Yea, the Japanese economy is different than the US. If you look at the
fractal dimension of the Japanese GDP, it is almost 4. If you look at
the US it is just over 3. What this means is that there is a long term
"cyclic " phenomena in the Japanese economy, (that is frequently
exploited,) that is very pronounced.  In the US it is not. The
Japanese economy has these wild swings every 17 years, or so, and the
GDP will stop, then go into a wild escalation.  In the US, it is 5.5
years, (no one knows why,) but it is very mild, and not
exploitable.
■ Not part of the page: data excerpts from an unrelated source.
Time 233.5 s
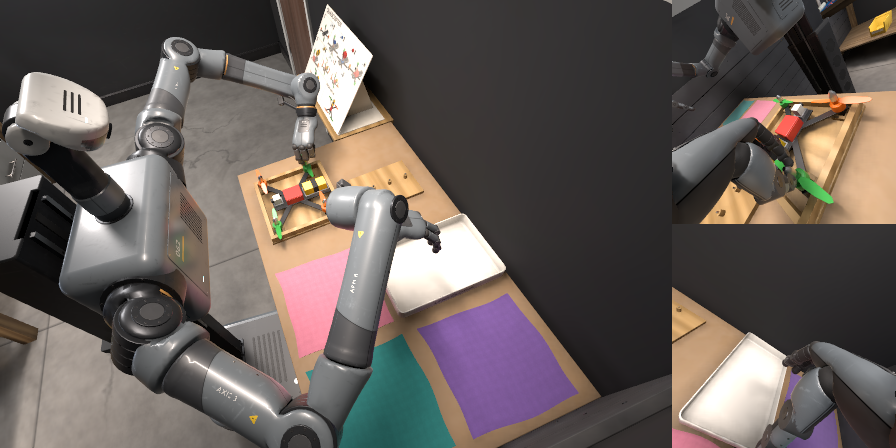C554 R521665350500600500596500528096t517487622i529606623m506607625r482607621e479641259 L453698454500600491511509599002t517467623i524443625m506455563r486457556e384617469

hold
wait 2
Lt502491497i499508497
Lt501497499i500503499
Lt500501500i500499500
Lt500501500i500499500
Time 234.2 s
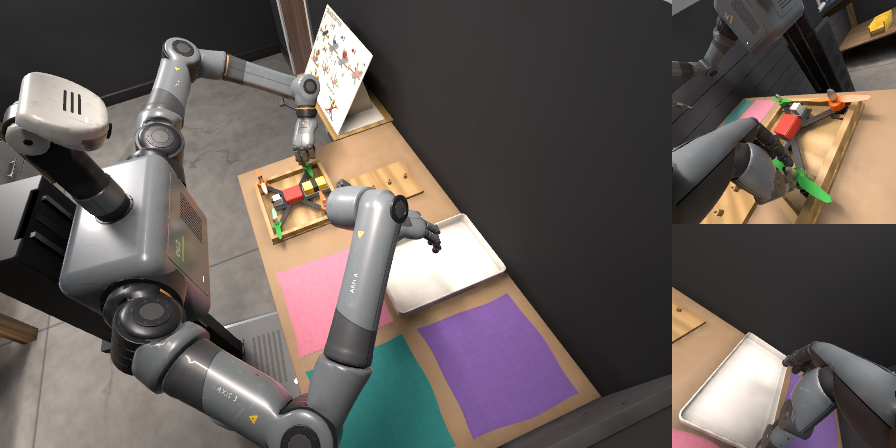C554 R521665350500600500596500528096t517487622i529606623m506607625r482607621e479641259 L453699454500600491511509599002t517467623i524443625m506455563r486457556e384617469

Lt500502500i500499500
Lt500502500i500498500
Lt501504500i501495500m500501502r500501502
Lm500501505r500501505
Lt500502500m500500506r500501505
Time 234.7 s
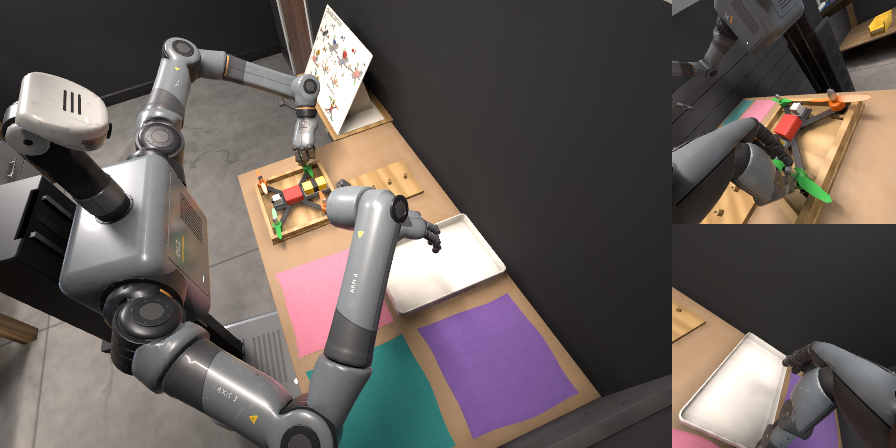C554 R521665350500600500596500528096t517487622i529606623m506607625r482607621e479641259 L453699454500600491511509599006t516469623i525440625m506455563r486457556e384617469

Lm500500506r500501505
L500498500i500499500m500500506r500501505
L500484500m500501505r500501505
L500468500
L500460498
Germany and the UK are in between.

To look at these things in a serious manner, the statistics over
several decades, or so, are the important issues. In theory, the range
of the economic swings increase with the square root of time, and
since the economic expansion of Germany and Japan have been depressed
for several years, a boom economy can be expected-it seems that these
phenomena have been the case for centuries, but know one knows
why. Fractal dynamics is a "macroeconomic" analytical tool which
provides no causality for the underlying dynamic mechanisms that
create the observable phenomena.  All that can be said is that the
causal mechanism is a non-linear dynamical system, with 3, or so,
degrees of freedom in the US, and 4, or so, in Japan-but know one
knows what to label the axis of the degrees of freedom.
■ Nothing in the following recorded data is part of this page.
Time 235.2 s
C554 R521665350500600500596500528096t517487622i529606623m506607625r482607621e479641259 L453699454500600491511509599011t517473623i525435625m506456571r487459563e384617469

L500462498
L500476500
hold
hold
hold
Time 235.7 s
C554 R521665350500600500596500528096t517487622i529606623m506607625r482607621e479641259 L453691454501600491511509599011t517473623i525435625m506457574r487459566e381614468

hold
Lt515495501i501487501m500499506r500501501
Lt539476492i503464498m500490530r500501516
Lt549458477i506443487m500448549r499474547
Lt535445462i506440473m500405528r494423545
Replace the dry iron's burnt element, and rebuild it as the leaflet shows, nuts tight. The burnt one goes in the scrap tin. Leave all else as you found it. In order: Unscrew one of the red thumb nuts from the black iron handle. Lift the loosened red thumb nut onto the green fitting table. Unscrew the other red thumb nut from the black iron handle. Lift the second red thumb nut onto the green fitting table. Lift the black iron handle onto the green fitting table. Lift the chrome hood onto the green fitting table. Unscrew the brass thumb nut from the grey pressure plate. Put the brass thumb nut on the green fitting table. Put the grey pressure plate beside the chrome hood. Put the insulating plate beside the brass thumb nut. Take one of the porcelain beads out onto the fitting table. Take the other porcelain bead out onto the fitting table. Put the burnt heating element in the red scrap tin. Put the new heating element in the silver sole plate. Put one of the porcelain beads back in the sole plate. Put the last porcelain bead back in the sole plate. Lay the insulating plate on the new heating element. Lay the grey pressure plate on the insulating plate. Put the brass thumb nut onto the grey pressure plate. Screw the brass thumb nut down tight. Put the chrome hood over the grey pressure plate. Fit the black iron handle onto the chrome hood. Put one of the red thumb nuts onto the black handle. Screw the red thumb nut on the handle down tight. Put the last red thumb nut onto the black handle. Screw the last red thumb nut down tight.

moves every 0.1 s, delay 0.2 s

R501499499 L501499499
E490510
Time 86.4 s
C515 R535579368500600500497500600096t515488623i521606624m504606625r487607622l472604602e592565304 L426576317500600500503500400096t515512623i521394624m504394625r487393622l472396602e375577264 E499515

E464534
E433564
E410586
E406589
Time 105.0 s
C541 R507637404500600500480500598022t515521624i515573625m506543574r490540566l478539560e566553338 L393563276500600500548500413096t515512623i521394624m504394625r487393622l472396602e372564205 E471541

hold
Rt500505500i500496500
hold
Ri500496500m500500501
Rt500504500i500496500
With 3, or so, variables in the state equations, forecastability is
possible, (although, maybe, not practical.) With 4 variables, the
initial boundary values in the state equations must be known to 16
digit precision. Unfortunately, the length of the year is only known
to 9 digit precision, (and this is a theoretical limit,) so
forecasting the next year of the US economy is plausible, (but,
perhaps, not practical,) and forecasting the UK's, Germany's, or
Japanese economy is not possible. That is why economist rely on
non-linear dynamic systems analysis, like fractal analysis for
example, to analyze "macroeconomic" issues-these techniques assume no
knowledge of the underlying mechanisms of the economy. Only that they
are stable, which they seem to be over time intervals of many

As it turns out, this is not a new technique. Newton exploited it in
the planetary motion stuff (F=MA, F~1/(D^2),) he was commissioned by
the Royal Navy to investigate in the 17'th century. With 2 bodies in
space, the dynamics are predictable. With three, they are not, but
they are forecastable-at least for a short period in the future. The
short period is defined as the "horizon of visibility," and beyond
that, forecastability drops to a 50/50 crap shoot. In point of fact,
the three body problem, (sun, moon, earth,) is not solvable, and we
are not sure that April will be in the spring 4 million years from
now, (4x10^6 years is the horizon of visibility for things with the
relative mass and velocity of the earth, moon, and sun.) Recent
simulations at MIT seem to confirm the issue. Beyond these things,
Heisenberg's uncertainty poses another limit, beyond which, no
predictability or forecastability is possible. I would suppose that
nature has spontaneity is one interpretation. As a practical
limitation of the three body problem, we can not publish navigation
tables that are accurate for more than several years into the future.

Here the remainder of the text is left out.